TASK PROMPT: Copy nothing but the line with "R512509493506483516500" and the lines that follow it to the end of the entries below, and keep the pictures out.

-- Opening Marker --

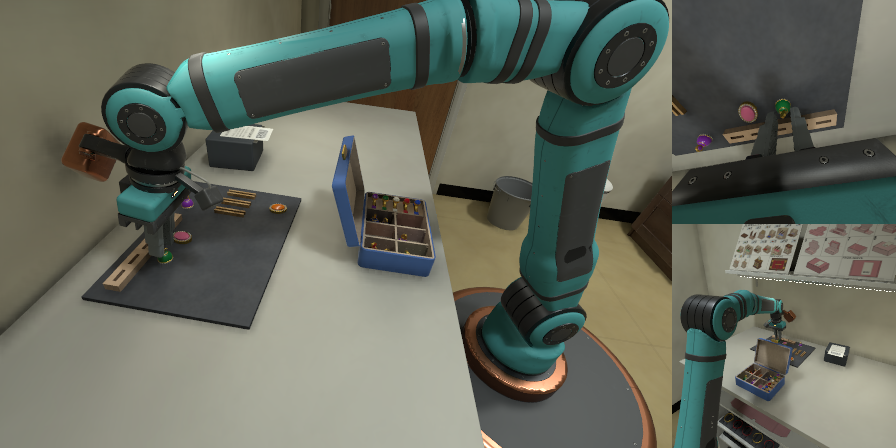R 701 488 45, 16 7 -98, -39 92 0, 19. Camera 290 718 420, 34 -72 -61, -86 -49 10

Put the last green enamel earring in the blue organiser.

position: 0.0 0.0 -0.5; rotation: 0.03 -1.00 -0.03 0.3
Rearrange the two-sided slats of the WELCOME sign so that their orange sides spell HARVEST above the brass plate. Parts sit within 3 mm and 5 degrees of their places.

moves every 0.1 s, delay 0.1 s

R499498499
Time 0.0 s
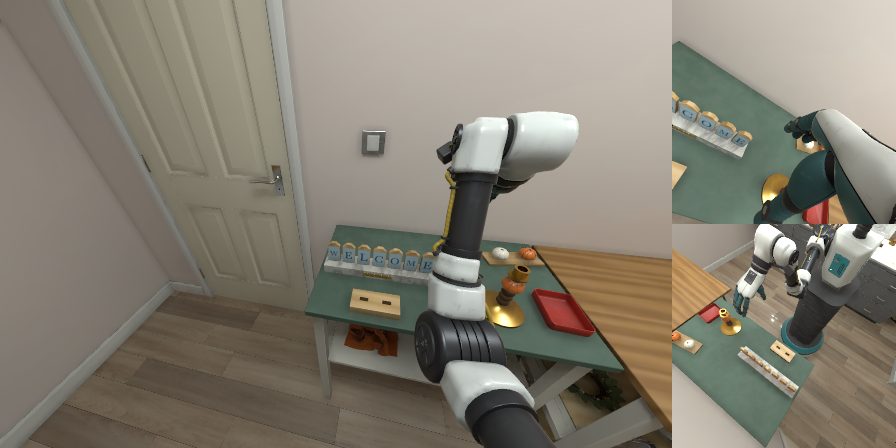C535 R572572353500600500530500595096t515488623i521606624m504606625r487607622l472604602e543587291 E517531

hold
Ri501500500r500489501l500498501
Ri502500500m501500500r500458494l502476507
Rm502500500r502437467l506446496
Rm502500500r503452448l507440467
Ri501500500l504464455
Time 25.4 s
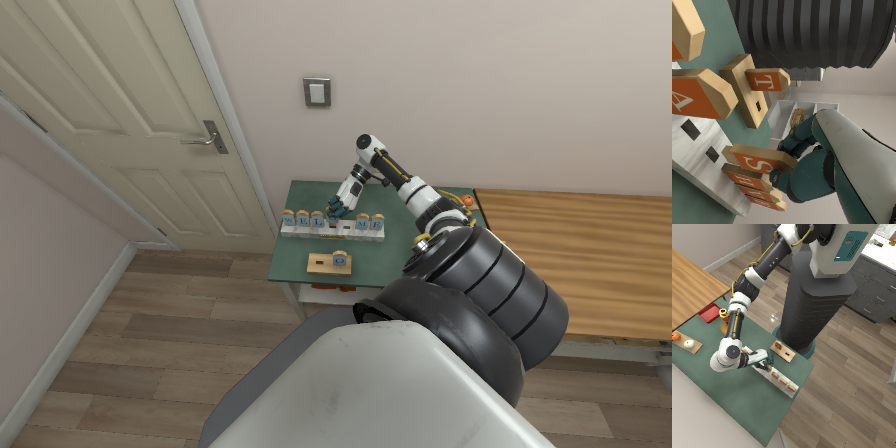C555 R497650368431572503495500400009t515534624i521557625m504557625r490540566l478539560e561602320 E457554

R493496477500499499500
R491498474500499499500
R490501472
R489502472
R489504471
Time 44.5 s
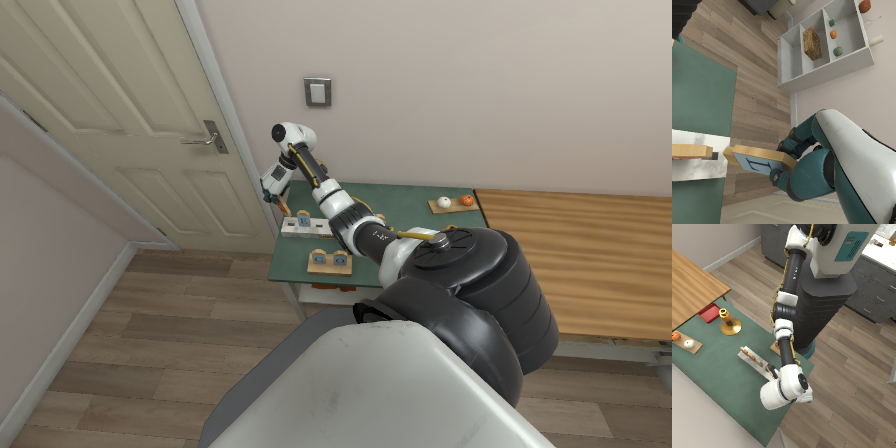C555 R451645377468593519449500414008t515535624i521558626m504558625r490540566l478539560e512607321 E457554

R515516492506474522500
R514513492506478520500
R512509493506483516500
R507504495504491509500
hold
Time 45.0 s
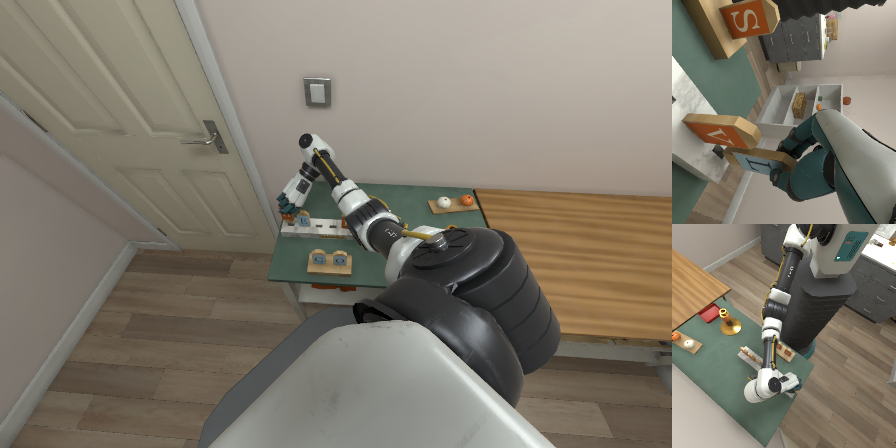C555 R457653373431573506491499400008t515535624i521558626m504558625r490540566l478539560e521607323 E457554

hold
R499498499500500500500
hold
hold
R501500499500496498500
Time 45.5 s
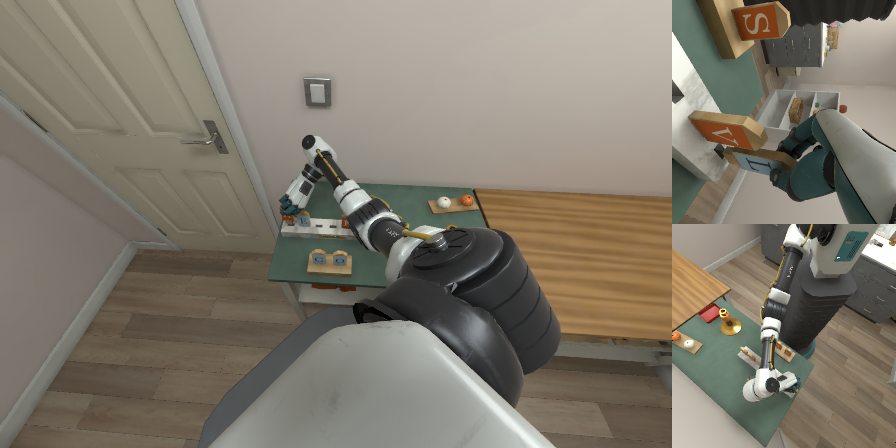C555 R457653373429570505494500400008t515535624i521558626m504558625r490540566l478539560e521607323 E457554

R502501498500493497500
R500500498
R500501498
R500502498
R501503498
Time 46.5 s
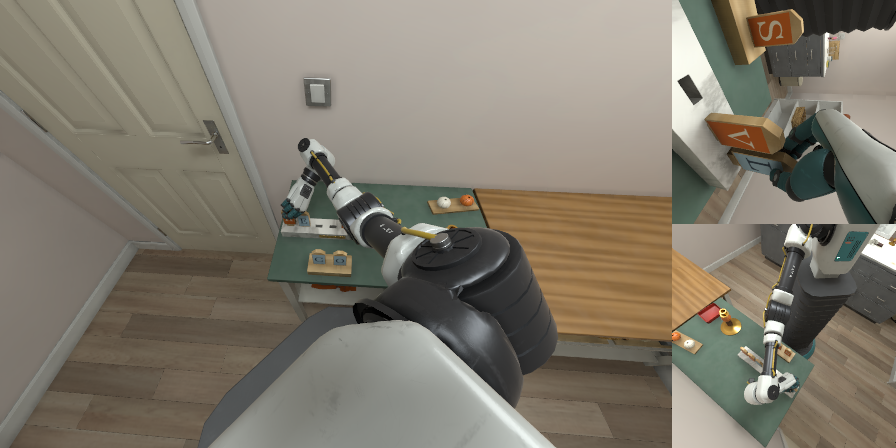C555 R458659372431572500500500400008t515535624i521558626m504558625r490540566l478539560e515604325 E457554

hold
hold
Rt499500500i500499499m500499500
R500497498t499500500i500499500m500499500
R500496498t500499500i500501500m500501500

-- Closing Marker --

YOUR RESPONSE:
R512509493506483516500
R507504495504491509500
hold
Time 45.0 s
C555 R457653373431573506491499400008t515535624i521558626m504558625r490540566l478539560e521607323 E457554

hold
R499498499500500500500
hold
hold
R501500499500496498500
Time 45.5 s
C555 R457653373429570505494500400008t515535624i521558626m504558625r490540566l478539560e521607323 E457554

R502501498500493497500
R500500498
R500501498
R500502498
R501503498
Time 46.5 s
C555 R458659372431572500500500400008t515535624i521558626m504558625r490540566l478539560e515604325 E457554

hold
hold
Rt499500500i500499499m500499500
R500497498t499500500i500499500m500499500
R500496498t500499500i500501500m500501500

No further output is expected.